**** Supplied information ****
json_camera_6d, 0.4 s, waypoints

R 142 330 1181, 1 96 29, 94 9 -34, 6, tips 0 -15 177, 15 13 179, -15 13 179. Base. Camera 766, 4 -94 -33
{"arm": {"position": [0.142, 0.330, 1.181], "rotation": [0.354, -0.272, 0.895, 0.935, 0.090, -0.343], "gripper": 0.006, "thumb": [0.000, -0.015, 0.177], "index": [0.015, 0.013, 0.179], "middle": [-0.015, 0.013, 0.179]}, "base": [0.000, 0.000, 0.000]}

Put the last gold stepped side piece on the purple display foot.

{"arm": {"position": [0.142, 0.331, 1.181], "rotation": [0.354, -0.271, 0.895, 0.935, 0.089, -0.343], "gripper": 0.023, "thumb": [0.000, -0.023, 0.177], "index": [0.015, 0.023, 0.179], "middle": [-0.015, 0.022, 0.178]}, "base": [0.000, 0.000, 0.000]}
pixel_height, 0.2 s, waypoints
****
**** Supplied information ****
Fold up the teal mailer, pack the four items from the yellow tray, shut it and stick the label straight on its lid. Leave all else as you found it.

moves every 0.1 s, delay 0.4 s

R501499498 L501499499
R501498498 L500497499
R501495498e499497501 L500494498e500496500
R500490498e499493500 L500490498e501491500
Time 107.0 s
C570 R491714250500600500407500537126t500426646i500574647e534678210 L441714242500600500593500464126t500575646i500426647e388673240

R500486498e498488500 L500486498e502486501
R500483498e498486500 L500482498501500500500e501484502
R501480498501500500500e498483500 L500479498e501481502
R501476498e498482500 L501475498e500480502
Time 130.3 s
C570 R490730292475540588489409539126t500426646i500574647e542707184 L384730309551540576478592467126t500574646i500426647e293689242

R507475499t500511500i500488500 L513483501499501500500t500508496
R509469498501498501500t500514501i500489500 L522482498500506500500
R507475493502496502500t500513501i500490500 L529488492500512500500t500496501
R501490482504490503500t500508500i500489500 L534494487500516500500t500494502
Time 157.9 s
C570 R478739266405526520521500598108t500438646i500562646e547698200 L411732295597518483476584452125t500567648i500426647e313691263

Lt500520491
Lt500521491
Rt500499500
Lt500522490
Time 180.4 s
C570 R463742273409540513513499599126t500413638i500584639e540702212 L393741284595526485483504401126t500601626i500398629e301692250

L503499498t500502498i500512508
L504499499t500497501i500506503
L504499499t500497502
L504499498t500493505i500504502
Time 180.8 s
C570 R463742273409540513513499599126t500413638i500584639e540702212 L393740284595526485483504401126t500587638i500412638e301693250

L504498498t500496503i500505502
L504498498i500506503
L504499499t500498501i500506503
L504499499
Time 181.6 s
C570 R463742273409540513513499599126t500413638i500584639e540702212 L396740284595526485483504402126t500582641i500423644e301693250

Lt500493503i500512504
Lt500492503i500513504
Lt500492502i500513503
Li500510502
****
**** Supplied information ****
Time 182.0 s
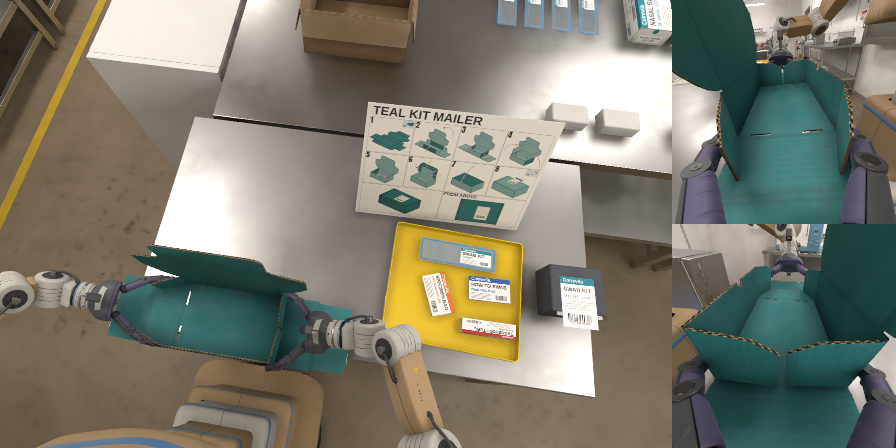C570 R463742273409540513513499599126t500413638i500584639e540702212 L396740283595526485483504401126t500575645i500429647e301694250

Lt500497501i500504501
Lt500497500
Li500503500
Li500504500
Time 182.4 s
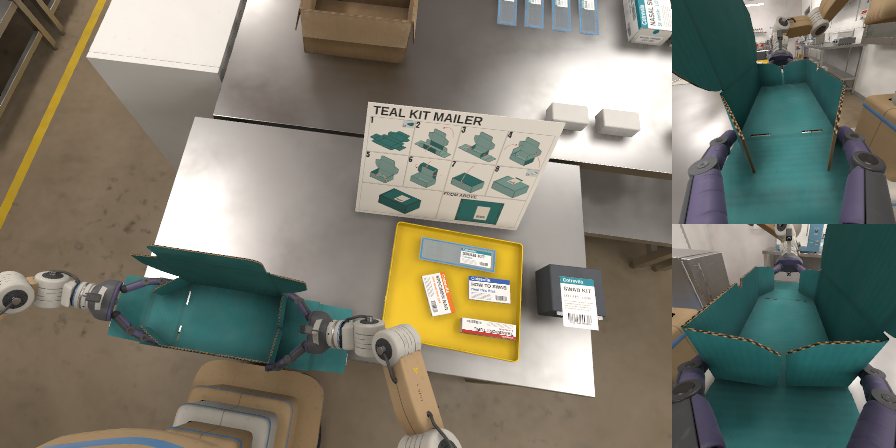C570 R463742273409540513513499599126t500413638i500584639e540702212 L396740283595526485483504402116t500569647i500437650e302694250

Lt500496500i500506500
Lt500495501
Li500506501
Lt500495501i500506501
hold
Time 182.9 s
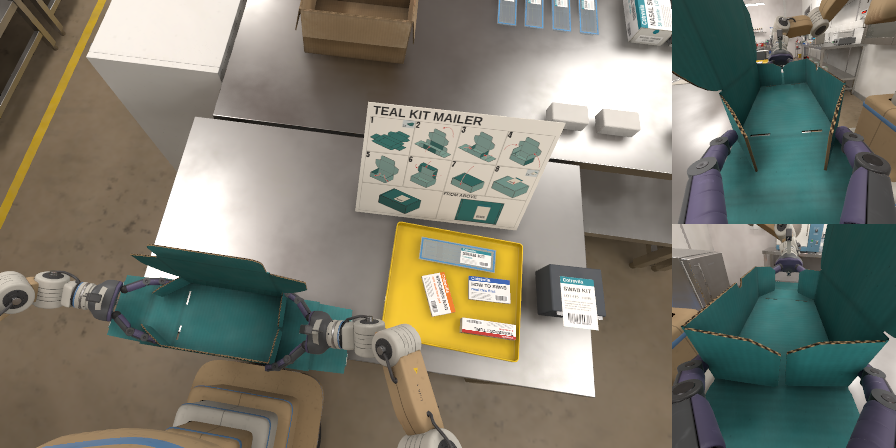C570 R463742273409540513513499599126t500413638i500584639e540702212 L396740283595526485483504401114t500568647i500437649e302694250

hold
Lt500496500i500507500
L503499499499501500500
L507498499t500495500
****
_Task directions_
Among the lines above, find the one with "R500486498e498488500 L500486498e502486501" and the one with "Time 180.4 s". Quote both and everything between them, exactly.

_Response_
R500486498e498488500 L500486498e502486501
R500483498e498486500 L500482498501500500500e501484502
R501480498501500500500e498483500 L500479498e501481502
R501476498e498482500 L501475498e500480502
Time 130.3 s
C570 R490730292475540588489409539126t500426646i500574647e542707184 L384730309551540576478592467126t500574646i500426647e293689242

R507475499t500511500i500488500 L513483501499501500500t500508496
R509469498501498501500t500514501i500489500 L522482498500506500500
R507475493502496502500t500513501i500490500 L529488492500512500500t500496501
R501490482504490503500t500508500i500489500 L534494487500516500500t500494502
Time 157.9 s
C570 R478739266405526520521500598108t500438646i500562646e547698200 L411732295597518483476584452125t500567648i500426647e313691263

Lt500520491
Lt500521491
Rt500499500
Lt500522490
Time 180.4 s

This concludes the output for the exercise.